Programming Considerations for RSC Drivers

The following sections describe issues to consider when implementing a receive-segment coalescing (RSC)-capable miniport driver.

Responding to Queries for RSC Statistics

NDIS, overlying drivers, and user-mode applications use the OID_TCP_RSC_STATISTICS OID to get the RSC statistics of a miniport adapter. RSC-capable miniport drivers must support this OID.

Forwarded TCP Packets

The miniport driver shouldn't perform RSC on segments in TCP packets that aren't intended for the host but are being forwarded out on another interface.

The host TCP/IP stack will disable RSC on any interface that has forwarding enabled. Weak host forwarding does not affect RSC.

RSC Support for Lightweight Filters and MUX Intermediate Drivers

All NDIS 6.30 lightweight filter drivers must support receive packets that are larger than the link maximum transmission unit (MTU). For more information about segment size limits, see Indicating Coalesced Segments.

NDIS will disable RSC on an interface if any lightweight filter driver or MUX intermediate driver in the host stack is NDIS 6.20 or lower.

A MUX intermediate driver may disable RSC on an interface, even if the interface's NDIS version is 6.30 or higher.

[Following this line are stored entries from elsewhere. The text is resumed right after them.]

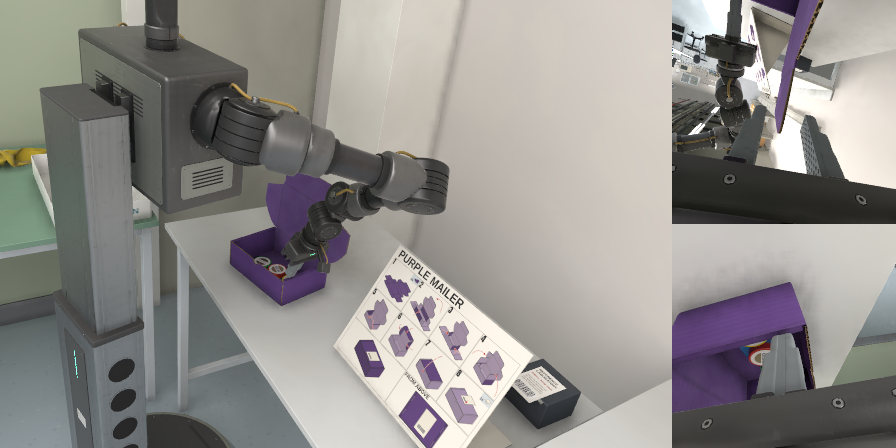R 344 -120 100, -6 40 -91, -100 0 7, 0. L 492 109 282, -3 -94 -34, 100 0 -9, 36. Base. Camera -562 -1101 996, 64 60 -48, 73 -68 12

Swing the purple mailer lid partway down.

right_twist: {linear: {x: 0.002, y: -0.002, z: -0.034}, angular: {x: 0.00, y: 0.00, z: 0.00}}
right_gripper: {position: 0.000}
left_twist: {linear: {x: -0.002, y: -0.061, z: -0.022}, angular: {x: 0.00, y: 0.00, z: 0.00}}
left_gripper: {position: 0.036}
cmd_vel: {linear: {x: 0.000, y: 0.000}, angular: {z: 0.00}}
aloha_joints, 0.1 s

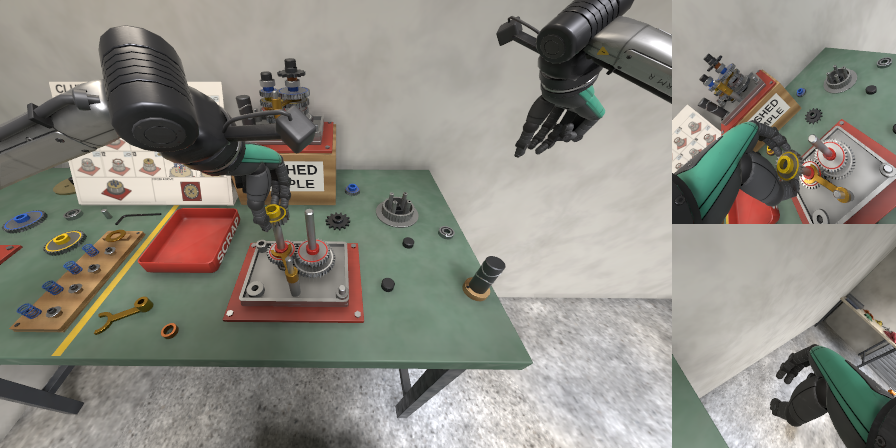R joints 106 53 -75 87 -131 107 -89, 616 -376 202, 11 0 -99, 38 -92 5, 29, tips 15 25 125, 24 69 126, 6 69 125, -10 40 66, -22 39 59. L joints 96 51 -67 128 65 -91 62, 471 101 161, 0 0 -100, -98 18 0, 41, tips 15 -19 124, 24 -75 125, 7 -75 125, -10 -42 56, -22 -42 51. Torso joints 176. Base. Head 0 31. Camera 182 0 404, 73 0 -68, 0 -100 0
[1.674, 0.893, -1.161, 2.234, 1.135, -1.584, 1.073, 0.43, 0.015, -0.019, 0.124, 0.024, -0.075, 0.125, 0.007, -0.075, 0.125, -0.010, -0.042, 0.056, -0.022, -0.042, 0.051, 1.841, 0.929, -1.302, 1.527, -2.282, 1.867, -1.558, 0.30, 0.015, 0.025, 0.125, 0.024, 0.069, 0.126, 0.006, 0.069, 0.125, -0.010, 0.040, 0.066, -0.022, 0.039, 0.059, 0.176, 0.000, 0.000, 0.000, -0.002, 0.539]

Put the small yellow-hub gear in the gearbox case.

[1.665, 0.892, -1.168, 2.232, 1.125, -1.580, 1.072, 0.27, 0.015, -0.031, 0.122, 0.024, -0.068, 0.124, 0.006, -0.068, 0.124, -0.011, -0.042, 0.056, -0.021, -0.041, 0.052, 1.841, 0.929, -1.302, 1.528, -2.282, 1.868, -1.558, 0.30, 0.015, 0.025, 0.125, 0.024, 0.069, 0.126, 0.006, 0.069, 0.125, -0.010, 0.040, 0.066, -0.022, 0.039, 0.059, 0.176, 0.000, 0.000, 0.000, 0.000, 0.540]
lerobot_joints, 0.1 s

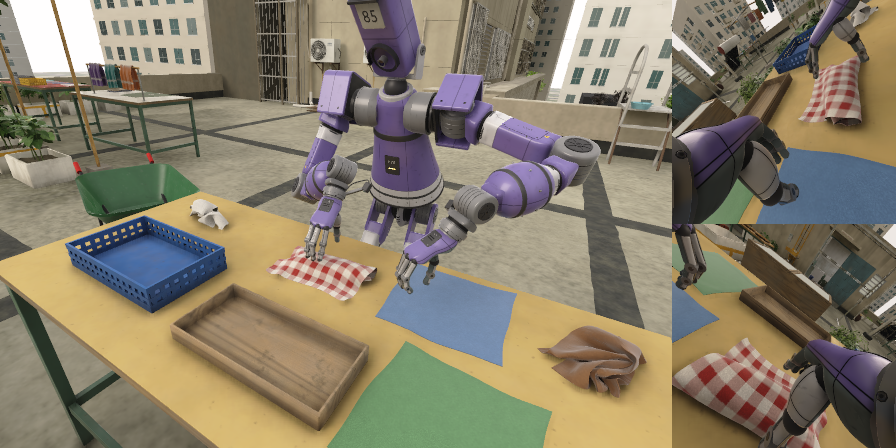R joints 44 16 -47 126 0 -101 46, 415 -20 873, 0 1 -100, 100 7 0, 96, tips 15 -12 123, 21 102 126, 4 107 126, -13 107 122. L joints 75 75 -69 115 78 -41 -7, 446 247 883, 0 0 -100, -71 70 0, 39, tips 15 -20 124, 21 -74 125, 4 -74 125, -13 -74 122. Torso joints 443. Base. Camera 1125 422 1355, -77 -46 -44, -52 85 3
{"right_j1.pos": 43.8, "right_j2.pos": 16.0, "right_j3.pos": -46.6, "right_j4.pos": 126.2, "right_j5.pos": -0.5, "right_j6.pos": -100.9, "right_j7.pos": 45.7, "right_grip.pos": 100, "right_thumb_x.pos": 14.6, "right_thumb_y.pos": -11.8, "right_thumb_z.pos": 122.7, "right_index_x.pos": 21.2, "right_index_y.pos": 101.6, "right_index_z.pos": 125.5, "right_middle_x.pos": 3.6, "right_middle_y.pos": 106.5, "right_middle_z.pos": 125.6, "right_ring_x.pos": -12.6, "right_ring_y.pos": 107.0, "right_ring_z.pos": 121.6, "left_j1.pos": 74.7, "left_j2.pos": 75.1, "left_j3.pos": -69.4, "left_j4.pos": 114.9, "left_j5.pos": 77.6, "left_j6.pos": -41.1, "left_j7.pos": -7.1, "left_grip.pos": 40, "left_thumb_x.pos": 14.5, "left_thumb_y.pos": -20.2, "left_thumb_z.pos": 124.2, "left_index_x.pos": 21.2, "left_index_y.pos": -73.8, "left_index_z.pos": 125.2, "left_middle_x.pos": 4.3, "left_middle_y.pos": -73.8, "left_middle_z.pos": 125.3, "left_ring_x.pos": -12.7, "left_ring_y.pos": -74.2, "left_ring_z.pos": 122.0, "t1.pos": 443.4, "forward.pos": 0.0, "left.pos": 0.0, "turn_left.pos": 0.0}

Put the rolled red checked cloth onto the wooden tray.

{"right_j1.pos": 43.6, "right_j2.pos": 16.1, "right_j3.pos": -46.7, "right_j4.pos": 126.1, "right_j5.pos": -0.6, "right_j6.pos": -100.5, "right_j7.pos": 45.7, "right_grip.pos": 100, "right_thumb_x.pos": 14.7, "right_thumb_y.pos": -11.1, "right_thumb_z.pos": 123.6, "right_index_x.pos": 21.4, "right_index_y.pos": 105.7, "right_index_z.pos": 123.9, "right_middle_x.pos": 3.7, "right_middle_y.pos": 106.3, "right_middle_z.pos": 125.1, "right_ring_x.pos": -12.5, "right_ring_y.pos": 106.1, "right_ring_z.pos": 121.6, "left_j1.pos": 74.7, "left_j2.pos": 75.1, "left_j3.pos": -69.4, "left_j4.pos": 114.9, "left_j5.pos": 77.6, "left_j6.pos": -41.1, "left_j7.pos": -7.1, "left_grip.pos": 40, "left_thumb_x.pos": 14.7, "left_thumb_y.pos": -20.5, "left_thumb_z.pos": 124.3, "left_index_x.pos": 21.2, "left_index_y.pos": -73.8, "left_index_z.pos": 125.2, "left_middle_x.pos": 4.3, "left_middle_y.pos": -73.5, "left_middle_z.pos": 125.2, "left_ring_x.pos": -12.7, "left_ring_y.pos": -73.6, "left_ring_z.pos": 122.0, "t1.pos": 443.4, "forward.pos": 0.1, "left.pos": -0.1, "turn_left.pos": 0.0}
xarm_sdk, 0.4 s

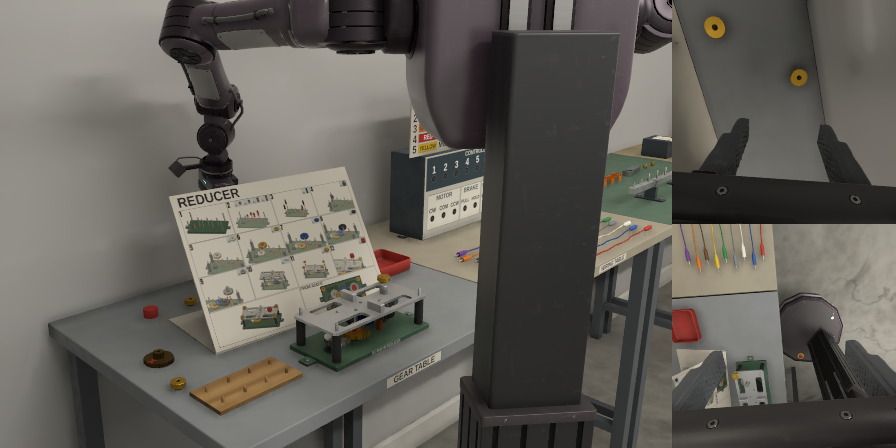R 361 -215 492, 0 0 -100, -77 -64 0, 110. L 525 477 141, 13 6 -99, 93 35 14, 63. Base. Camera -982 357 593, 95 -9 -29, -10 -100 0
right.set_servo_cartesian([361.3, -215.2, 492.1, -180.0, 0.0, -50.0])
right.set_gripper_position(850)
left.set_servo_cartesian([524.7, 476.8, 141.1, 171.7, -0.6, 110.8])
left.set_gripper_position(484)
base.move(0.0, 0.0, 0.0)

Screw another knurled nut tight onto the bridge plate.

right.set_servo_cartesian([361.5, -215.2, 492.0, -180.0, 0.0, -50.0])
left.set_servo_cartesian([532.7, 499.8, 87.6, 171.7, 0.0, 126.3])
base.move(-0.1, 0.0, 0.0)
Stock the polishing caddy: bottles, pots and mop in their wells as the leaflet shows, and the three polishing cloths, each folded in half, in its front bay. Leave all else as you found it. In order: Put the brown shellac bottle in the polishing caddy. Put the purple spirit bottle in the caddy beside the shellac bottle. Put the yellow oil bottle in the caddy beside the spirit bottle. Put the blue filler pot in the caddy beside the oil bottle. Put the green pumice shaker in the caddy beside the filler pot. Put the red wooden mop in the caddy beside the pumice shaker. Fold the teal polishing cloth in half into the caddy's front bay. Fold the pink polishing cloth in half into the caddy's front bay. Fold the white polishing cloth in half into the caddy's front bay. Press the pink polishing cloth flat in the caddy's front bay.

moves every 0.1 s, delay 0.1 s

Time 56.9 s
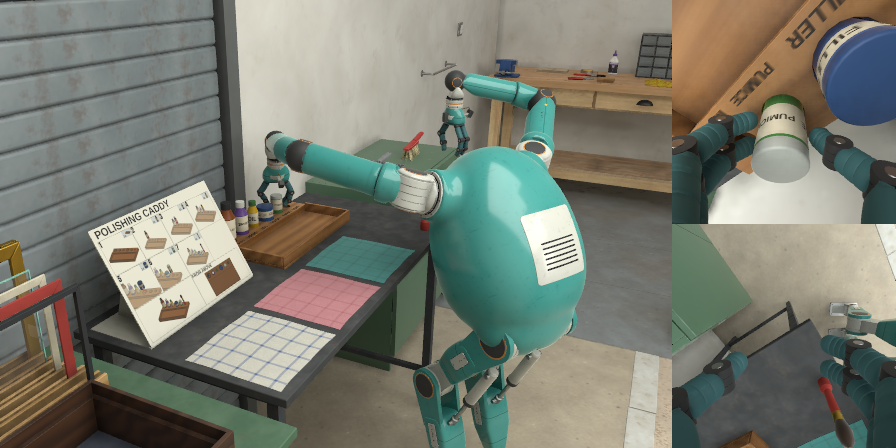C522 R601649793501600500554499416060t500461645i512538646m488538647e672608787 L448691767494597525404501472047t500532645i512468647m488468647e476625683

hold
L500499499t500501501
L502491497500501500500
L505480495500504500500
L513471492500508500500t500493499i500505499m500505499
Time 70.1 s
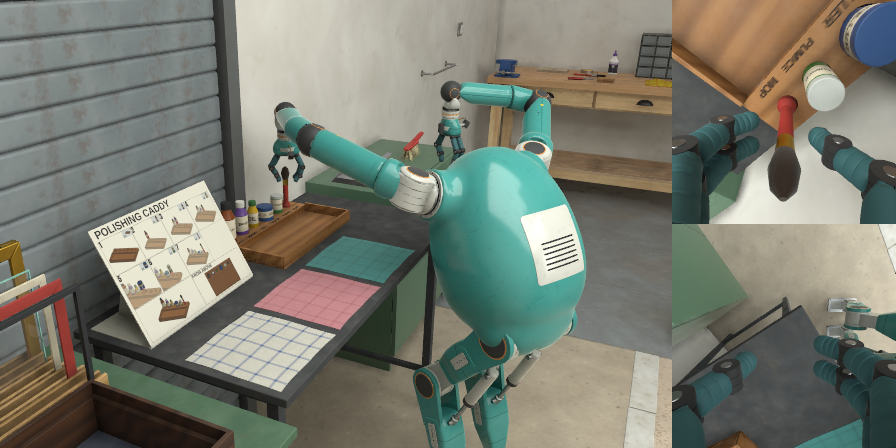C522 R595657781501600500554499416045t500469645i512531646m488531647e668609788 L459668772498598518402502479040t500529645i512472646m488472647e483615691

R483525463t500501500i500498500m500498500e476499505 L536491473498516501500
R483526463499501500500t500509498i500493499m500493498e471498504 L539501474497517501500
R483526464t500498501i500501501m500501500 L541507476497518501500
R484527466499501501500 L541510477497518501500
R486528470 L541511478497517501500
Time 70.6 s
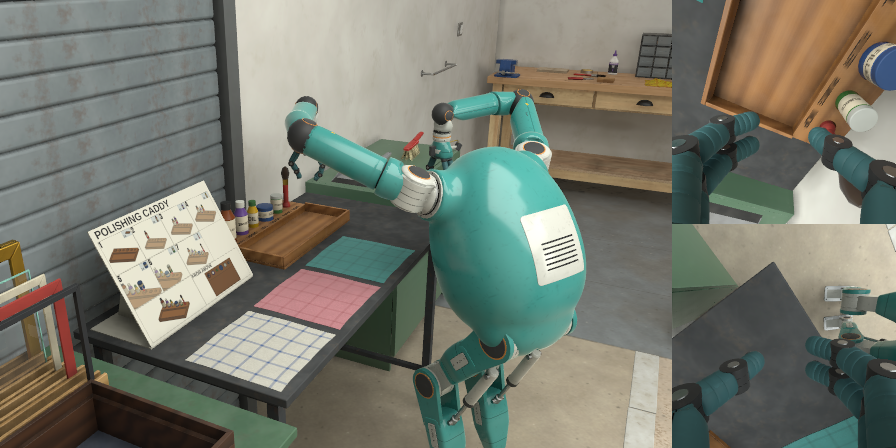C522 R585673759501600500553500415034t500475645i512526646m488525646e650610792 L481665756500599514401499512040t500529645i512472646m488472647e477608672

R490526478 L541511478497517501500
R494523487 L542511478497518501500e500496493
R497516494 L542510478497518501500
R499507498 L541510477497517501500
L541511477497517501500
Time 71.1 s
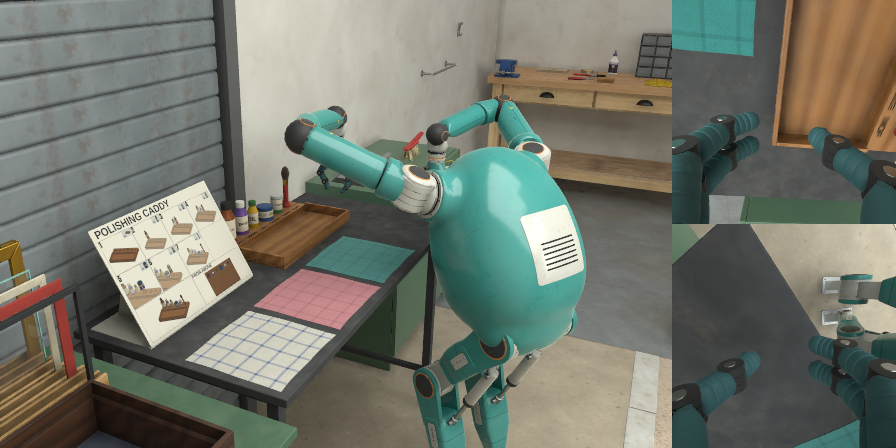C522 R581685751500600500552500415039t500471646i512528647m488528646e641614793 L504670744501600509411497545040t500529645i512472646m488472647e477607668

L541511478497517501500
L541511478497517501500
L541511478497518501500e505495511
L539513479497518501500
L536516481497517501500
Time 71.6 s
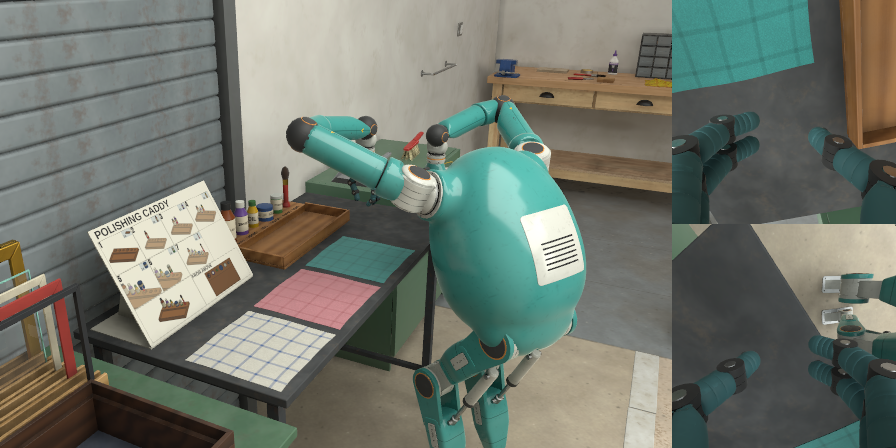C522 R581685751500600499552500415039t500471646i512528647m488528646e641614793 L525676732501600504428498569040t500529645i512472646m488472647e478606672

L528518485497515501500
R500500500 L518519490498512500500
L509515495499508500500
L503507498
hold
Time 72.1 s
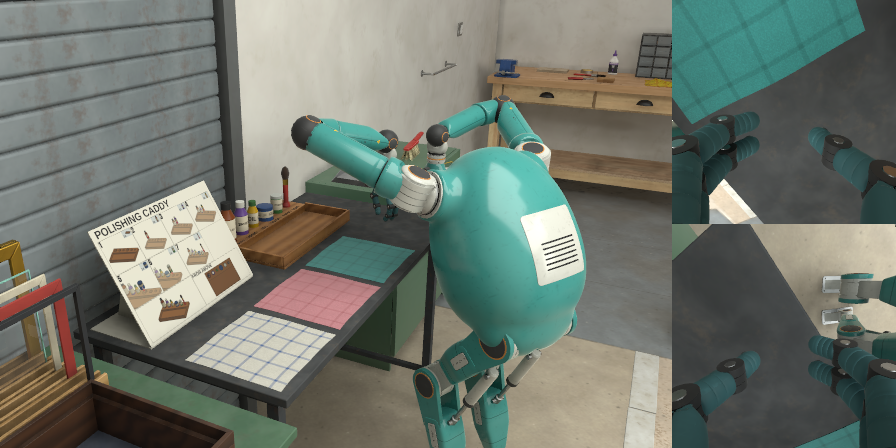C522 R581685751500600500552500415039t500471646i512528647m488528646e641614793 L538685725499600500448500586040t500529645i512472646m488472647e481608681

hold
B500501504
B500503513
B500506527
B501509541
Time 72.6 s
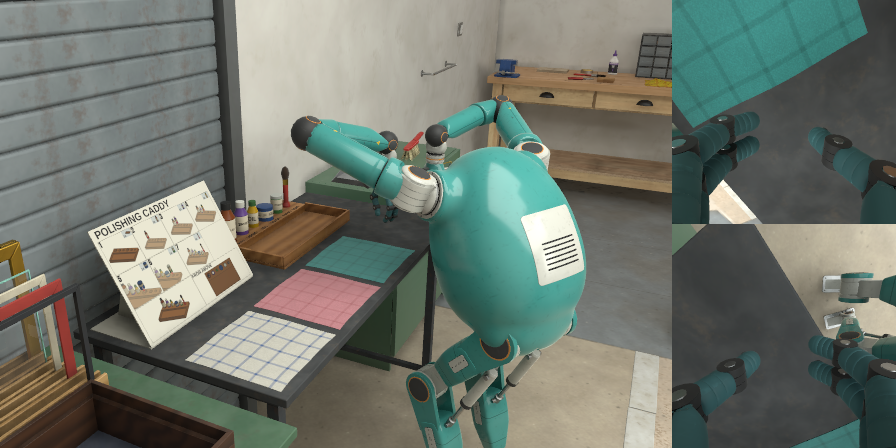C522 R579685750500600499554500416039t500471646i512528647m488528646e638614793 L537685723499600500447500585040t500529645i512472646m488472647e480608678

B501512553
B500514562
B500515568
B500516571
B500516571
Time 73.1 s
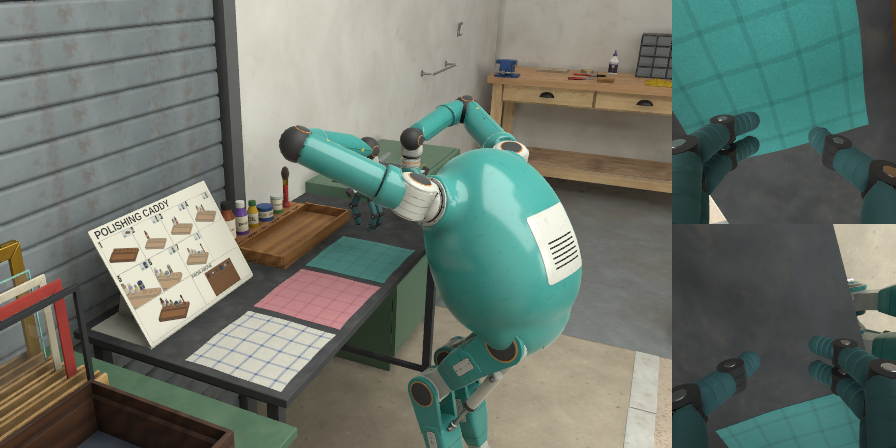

Windows Filtering Platform (WFP) Inspection and Callout Drivers

WFP callout drivers provide additional filtering functionality by adding custom callout functions to the filter engine at one or more of the kernel-mode filtering layers. Callouts support deep inspection and packet as well as stream modification.

WFP callout drivers may support handling of support receive packets that are larger than the link MTU. (For more information about packet size limits, see Tracking and Indicating Coalesced Segments.) Such WFP callout drivers should do the following:

  • Opt in during registration to handle large packets.

  • Set the callout driver flag as specified in the reference page for the FWPS_CALLOUT2 structure.

Whenever a callout driver that has not opted in to handle large packets is registered, WFP will notify TCP/IP in the context of the registration. As part of handling this notification, TCP/IP will disable RSC on the interface.

If there is active TCP traffic during callout registration, TCP/IP will notify WFP. WFP will delay calling the registered filters until RSC is disabled. This will protect callout drivers from large packets.